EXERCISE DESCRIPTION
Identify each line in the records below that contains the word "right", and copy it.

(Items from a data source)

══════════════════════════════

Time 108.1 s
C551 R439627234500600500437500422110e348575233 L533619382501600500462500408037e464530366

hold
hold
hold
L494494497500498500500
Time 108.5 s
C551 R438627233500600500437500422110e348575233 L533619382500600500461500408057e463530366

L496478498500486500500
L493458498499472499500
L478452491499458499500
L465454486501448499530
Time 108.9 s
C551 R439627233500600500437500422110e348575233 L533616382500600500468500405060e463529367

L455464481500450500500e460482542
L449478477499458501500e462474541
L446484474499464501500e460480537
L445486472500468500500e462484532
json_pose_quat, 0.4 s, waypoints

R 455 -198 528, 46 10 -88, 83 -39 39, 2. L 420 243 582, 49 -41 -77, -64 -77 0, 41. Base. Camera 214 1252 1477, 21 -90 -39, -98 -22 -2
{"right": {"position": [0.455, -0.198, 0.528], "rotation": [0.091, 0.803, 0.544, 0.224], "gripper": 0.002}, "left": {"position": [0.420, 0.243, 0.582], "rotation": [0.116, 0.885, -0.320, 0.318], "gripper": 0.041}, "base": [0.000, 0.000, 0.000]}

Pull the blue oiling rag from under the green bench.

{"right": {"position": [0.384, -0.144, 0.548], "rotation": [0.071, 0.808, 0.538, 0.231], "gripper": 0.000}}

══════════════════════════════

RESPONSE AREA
{"right": {"position": [0.455, -0.198, 0.528], "rotation": [0.091, 0.803, 0.544, 0.224], "gripper": 0.002}, "left": {"position": [0.420, 0.243, 0.582], "rotation": [0.116, 0.885, -0.320, 0.318], "gripper": 0.041}, "base": [0.000, 0.000, 0.000]}
{"right": {"position": [0.384, -0.144, 0.548], "rotation": [0.071, 0.808, 0.538, 0.231], "gripper": 0.000}}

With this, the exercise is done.